Na segunda-feira 20, após sobrevoar de helicóptero as áreas mais devastadas pelo dilúvio, o presidente Lula reuniu-se com o governador Tarcísio de Freitas, do Republicanos, e prometeu investir na construção de unidades habitacionais do Minha Casa Minha Vida para evitar que a população afetada voltasse a ocupar as encostas. O ministro do Desenvolvimento Social, ­Wellington Dias, informou ainda que vai antecipar os pagamentos do Bolsa Família a todos os beneficiários dos municípios atingidos.

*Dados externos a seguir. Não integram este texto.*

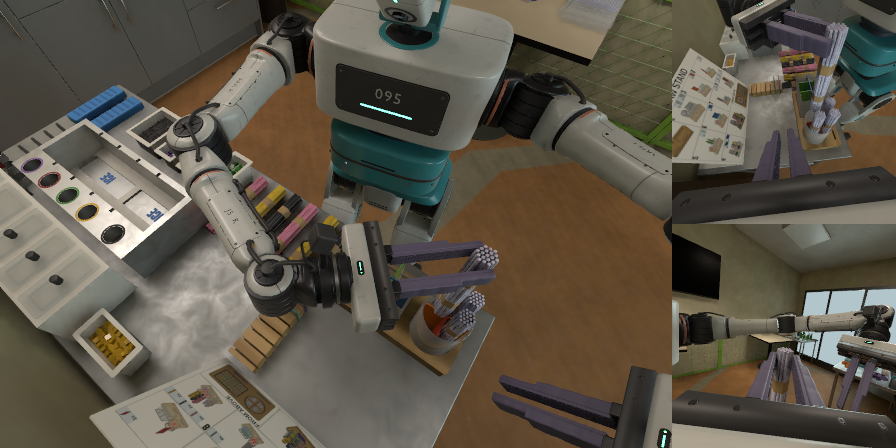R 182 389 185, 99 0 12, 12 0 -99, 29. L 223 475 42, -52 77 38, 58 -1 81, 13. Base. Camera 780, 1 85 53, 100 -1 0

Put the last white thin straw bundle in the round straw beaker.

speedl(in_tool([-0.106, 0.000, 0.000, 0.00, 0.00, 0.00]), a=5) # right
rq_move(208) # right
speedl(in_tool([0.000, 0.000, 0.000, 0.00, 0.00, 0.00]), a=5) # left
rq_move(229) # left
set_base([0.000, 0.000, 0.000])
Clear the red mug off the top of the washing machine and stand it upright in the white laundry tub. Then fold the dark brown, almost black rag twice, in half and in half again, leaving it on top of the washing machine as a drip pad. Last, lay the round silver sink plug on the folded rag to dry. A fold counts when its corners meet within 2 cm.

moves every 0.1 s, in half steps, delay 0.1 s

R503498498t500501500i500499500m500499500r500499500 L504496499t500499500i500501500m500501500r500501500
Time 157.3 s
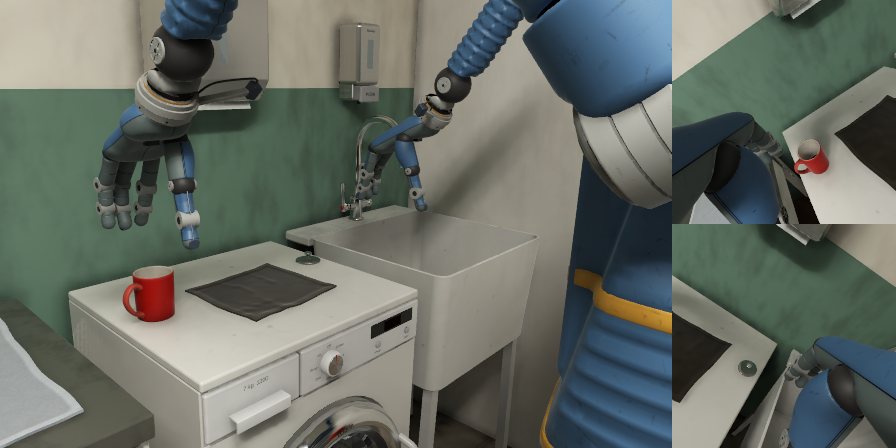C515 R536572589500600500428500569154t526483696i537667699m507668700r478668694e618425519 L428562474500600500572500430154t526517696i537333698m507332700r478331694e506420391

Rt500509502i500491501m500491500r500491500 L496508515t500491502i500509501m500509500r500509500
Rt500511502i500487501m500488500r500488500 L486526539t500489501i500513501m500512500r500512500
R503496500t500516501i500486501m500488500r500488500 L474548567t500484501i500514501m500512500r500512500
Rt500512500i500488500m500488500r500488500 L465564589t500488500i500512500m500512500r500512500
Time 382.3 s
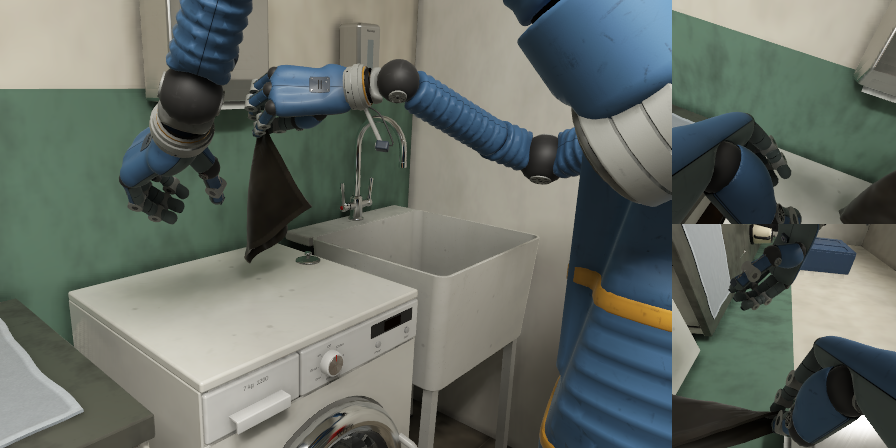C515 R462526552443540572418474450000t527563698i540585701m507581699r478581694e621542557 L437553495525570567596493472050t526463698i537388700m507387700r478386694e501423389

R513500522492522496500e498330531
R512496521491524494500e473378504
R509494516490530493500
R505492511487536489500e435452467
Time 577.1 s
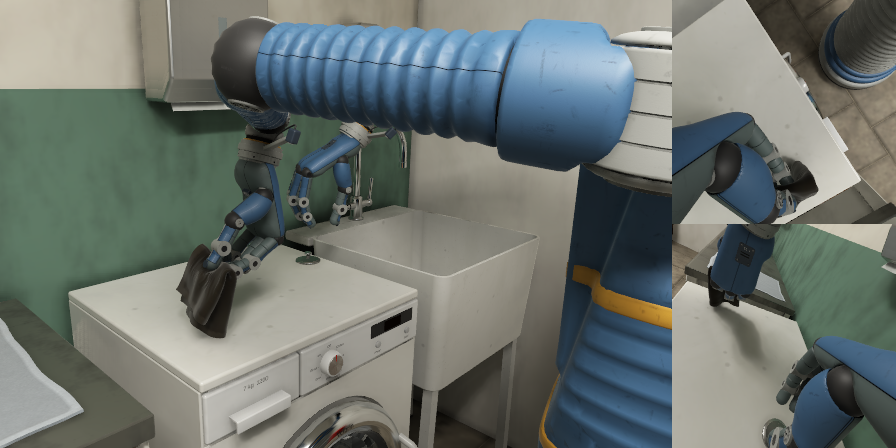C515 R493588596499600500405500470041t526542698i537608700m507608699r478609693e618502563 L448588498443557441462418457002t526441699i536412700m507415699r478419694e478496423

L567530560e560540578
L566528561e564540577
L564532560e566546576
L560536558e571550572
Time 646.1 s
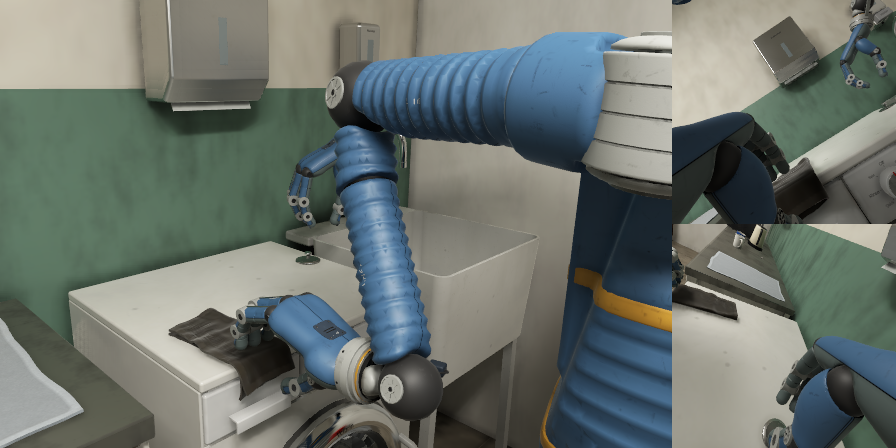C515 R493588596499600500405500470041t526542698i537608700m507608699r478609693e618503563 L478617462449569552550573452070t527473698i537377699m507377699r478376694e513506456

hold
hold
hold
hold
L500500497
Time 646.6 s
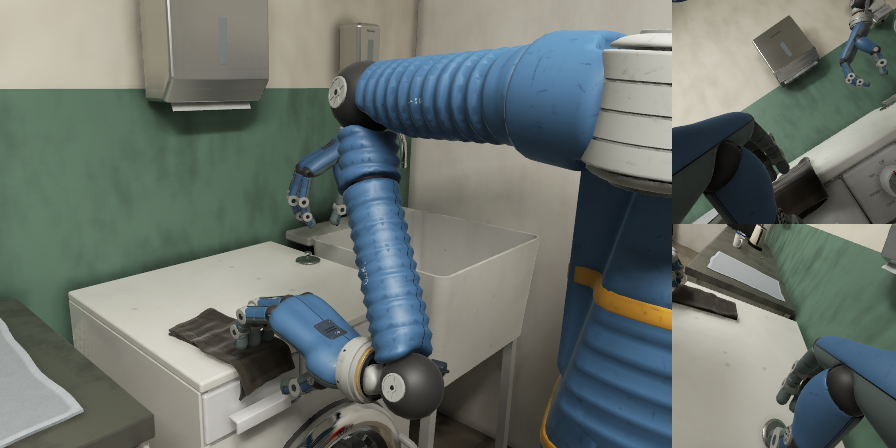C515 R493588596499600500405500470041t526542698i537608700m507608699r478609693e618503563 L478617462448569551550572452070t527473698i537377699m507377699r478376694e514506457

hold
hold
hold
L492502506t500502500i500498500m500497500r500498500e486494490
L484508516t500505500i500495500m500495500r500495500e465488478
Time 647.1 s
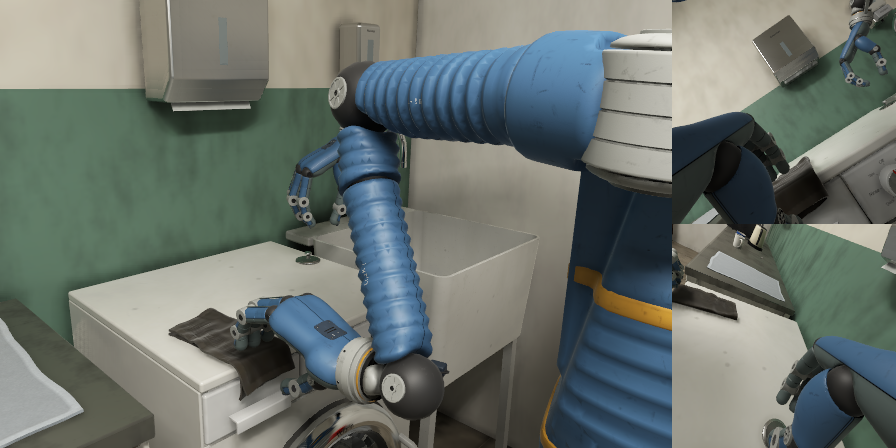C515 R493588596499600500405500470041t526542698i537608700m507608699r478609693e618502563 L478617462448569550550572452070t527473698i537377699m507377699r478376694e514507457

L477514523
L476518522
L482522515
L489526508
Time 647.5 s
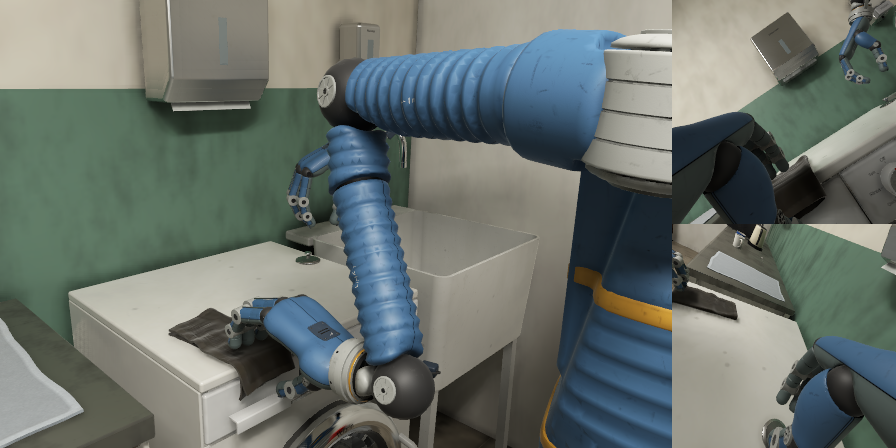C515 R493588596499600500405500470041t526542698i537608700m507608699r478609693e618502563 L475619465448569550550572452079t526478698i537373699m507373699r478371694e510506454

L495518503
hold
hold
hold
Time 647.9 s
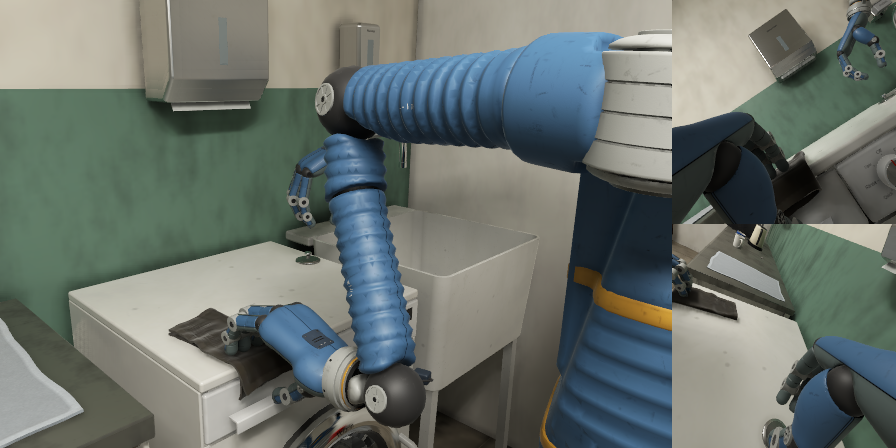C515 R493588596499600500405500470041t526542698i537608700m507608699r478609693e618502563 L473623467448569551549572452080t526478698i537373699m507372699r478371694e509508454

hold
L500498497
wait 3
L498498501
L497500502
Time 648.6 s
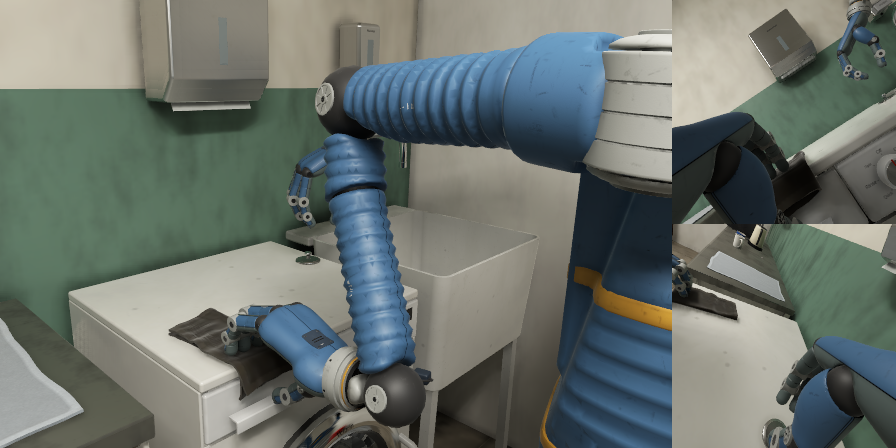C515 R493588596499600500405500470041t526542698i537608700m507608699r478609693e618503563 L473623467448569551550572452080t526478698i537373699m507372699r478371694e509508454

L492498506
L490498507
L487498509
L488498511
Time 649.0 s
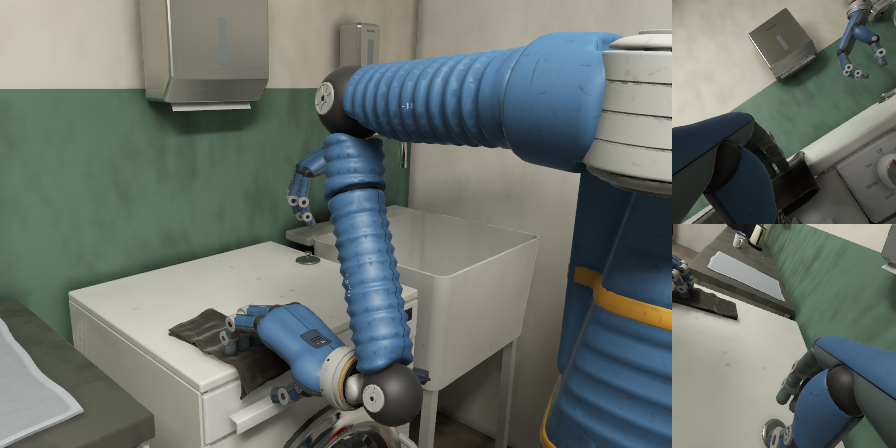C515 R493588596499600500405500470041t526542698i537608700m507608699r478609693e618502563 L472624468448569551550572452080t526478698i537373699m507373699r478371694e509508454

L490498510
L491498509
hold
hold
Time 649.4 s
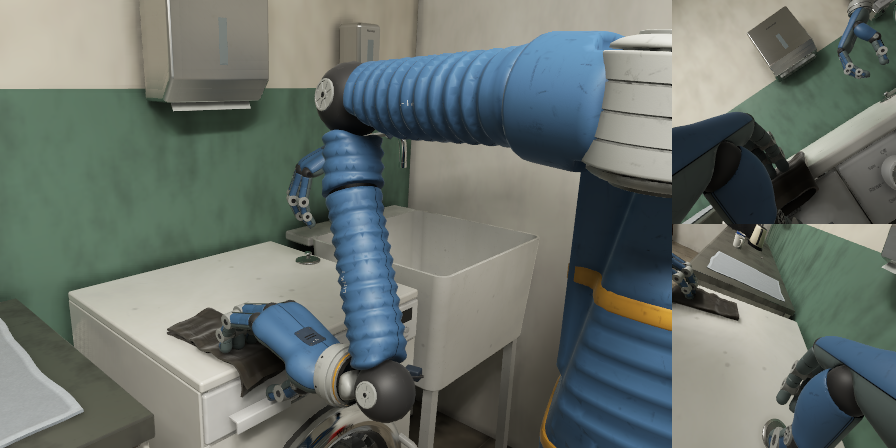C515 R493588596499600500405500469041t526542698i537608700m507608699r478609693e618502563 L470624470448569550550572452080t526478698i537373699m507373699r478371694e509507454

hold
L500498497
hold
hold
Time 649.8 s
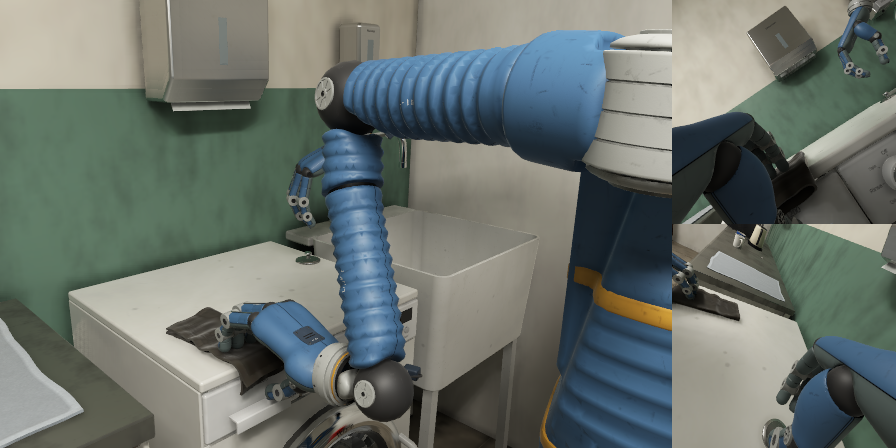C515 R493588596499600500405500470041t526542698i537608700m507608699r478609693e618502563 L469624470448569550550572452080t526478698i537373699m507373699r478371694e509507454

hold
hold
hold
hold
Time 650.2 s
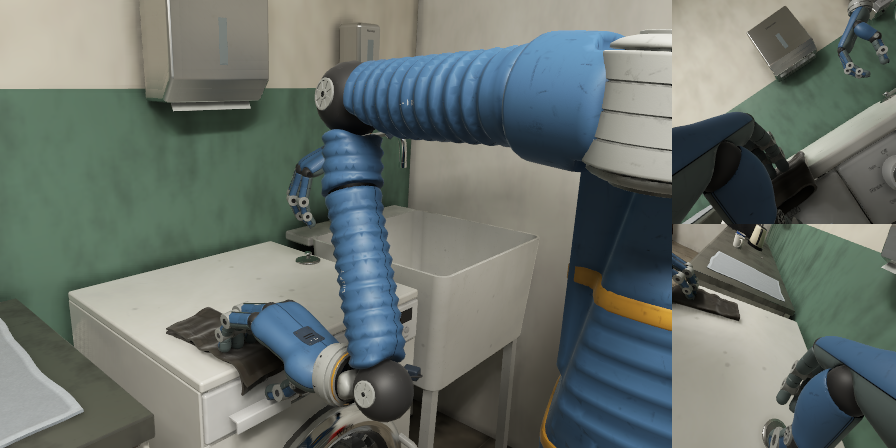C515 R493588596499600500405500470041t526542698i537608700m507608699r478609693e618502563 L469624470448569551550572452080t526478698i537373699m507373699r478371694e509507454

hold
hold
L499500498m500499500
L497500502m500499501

Prevenção. Lula promete investir em moradia popular para evitar tragédias – Imagem: Rovena Rosa/ABR

Freitas, por sua vez, decretou situação de calamidade em seis municípios do litoral, para facilitar a adoção de medidas emergenciais, como os reparos nas rodovias e a instalação de um hospital de campanha pela Marinha em São Sebastião, com 300 leitos e 21 profissionais de saúde. Maior embarcação de guerra do País, o navio Atlântico foi enviado para prestar ajuda humanitária na região, a pedido do governador paulista.

As iniciativas emergenciais são bem-vindas, mas não resolvem o problema estrutural, provocado pela desigualdade e ocupação irregular do solo por famílias pobres. Diante do longo histórico do Poder Público de tapar o sol com a peneira, ao menos desta vez as ministras Marina Silva, do Meio Ambiente, e Luciana Santos, da Ciência, Tecnologia e Inovação, apresentaram uma proposta mais duradoura e racional para prevenir a sucessão de tragédias. A ideia é criar um plano emergencial de adaptação a eventos climáticos extremos em 1.038 cidades, que abrigam 57% da população do País. “Se eu tenho a série histórica dizendo que esses municípios apresentam altíssimo risco, ou alto risco, eu posso decretar emergência climática”, explica Marina. Dessa forma, seria possível alocar mais facilmente os recursos necessários para obras de contenção de encostas, sistemas de drenagem, reassentamento de moradores e recuperação de matas ciliares, além de aperfeiçoar os planos de defesa civil e sistemas de alertas. •

PUBLICADO NA EDIÇÃO Nº 1248 DE CARTACAPITAL, EM 1° DE MARÇO DE 2023.

Este texto aparece na edição impressa de CartaCapital sob o título “Os alvos de sempre”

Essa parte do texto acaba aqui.